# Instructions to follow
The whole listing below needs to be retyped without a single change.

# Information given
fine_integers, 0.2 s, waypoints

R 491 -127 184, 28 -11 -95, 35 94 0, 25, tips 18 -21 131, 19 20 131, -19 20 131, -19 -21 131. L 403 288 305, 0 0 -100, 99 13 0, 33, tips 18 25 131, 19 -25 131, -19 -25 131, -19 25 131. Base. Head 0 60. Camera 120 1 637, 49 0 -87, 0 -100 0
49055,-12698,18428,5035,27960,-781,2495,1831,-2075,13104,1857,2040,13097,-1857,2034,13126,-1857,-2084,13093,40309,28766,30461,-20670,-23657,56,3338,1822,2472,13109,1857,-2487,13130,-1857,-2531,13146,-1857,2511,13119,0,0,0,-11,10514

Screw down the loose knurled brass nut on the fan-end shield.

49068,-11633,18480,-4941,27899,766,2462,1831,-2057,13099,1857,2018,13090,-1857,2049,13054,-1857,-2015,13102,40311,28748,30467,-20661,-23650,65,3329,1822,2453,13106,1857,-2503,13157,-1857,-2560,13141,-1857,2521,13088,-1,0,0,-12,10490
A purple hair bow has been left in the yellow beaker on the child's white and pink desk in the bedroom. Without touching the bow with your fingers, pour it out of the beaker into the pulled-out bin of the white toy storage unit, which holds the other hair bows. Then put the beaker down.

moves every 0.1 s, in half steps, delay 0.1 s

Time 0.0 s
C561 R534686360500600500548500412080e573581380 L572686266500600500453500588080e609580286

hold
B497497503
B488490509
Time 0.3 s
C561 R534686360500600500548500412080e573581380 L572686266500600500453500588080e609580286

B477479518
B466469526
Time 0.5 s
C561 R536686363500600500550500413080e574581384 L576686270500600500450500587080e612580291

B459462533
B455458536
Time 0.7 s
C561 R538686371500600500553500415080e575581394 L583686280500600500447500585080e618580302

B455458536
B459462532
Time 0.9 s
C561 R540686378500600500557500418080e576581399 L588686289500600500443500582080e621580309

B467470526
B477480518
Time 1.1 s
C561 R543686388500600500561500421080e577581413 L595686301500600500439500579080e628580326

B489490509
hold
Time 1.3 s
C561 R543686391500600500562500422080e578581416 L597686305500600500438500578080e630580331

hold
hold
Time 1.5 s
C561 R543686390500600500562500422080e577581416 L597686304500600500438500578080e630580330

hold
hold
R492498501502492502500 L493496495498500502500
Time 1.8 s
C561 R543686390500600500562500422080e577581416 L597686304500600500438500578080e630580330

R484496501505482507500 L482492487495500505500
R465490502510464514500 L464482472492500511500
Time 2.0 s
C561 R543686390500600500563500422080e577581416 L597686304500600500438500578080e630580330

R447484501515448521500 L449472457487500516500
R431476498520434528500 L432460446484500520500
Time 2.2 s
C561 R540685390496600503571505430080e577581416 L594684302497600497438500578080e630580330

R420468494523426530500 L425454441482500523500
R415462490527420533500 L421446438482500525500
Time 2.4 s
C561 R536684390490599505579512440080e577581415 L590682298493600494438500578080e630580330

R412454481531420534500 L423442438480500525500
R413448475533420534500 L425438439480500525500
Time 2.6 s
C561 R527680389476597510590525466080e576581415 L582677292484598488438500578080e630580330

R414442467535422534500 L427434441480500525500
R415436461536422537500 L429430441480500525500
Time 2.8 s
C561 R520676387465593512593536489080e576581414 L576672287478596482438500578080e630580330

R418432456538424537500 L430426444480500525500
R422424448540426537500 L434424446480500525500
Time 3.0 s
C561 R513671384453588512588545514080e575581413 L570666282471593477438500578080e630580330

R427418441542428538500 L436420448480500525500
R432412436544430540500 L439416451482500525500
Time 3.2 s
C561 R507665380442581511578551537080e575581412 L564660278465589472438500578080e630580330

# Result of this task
fine_integers, 0.2 s, waypoints

R 491 -127 184, 28 -11 -95, 35 94 0, 25, tips 18 -21 131, 19 20 131, -19 20 131, -19 -21 131. L 403 288 305, 0 0 -100, 99 13 0, 33, tips 18 25 131, 19 -25 131, -19 -25 131, -19 25 131. Base. Head 0 60. Camera 120 1 637, 49 0 -87, 0 -100 0
49055,-12698,18428,5035,27960,-781,2495,1831,-2075,13104,1857,2040,13097,-1857,2034,13126,-1857,-2084,13093,40309,28766,30461,-20670,-23657,56,3338,1822,2472,13109,1857,-2487,13130,-1857,-2531,13146,-1857,2511,13119,0,0,0,-11,10514

Screw down the loose knurled brass nut on the fan-end shield.

49068,-11633,18480,-4941,27899,766,2462,1831,-2057,13099,1857,2018,13090,-1857,2049,13054,-1857,-2015,13102,40311,28748,30467,-20661,-23650,65,3329,1822,2453,13106,1857,-2503,13157,-1857,-2560,13141,-1857,2521,13088,-1,0,0,-12,10490
A purple hair bow has been left in the yellow beaker on the child's white and pink desk in the bedroom. Without touching the bow with your fingers, pour it out of the beaker into the pulled-out bin of the white toy storage unit, which holds the other hair bows. Then put the beaker down.

moves every 0.1 s, in half steps, delay 0.1 s

Time 0.0 s
C561 R534686360500600500548500412080e573581380 L572686266500600500453500588080e609580286

hold
B497497503
B488490509
Time 0.3 s
C561 R534686360500600500548500412080e573581380 L572686266500600500453500588080e609580286

B477479518
B466469526
Time 0.5 s
C561 R536686363500600500550500413080e574581384 L576686270500600500450500587080e612580291

B459462533
B455458536
Time 0.7 s
C561 R538686371500600500553500415080e575581394 L583686280500600500447500585080e618580302

B455458536
B459462532
Time 0.9 s
C561 R540686378500600500557500418080e576581399 L588686289500600500443500582080e621580309

B467470526
B477480518
Time 1.1 s
C561 R543686388500600500561500421080e577581413 L595686301500600500439500579080e628580326

B489490509
hold
Time 1.3 s
C561 R543686391500600500562500422080e578581416 L597686305500600500438500578080e630580331

hold
hold
Time 1.5 s
C561 R543686390500600500562500422080e577581416 L597686304500600500438500578080e630580330

hold
hold
R492498501502492502500 L493496495498500502500
Time 1.8 s
C561 R543686390500600500562500422080e577581416 L597686304500600500438500578080e630580330

R484496501505482507500 L482492487495500505500
R465490502510464514500 L464482472492500511500
Time 2.0 s
C561 R543686390500600500563500422080e577581416 L597686304500600500438500578080e630580330

R447484501515448521500 L449472457487500516500
R431476498520434528500 L432460446484500520500
Time 2.2 s
C561 R540685390496600503571505430080e577581416 L594684302497600497438500578080e630580330

R420468494523426530500 L425454441482500523500
R415462490527420533500 L421446438482500525500
Time 2.4 s
C561 R536684390490599505579512440080e577581415 L590682298493600494438500578080e630580330

R412454481531420534500 L423442438480500525500
R413448475533420534500 L425438439480500525500
Time 2.6 s
C561 R527680389476597510590525466080e576581415 L582677292484598488438500578080e630580330

R414442467535422534500 L427434441480500525500
R415436461536422537500 L429430441480500525500
Time 2.8 s
C561 R520676387465593512593536489080e576581414 L576672287478596482438500578080e630580330

R418432456538424537500 L430426444480500525500
R422424448540426537500 L434424446480500525500
Time 3.0 s
C561 R513671384453588512588545514080e575581413 L570666282471593477438500578080e630580330

R427418441542428538500 L436420448480500525500
R432412436544430540500 L439416451482500525500
Time 3.2 s
C561 R507665380442581511578551537080e575581412 L564660278465589472438500578080e630580330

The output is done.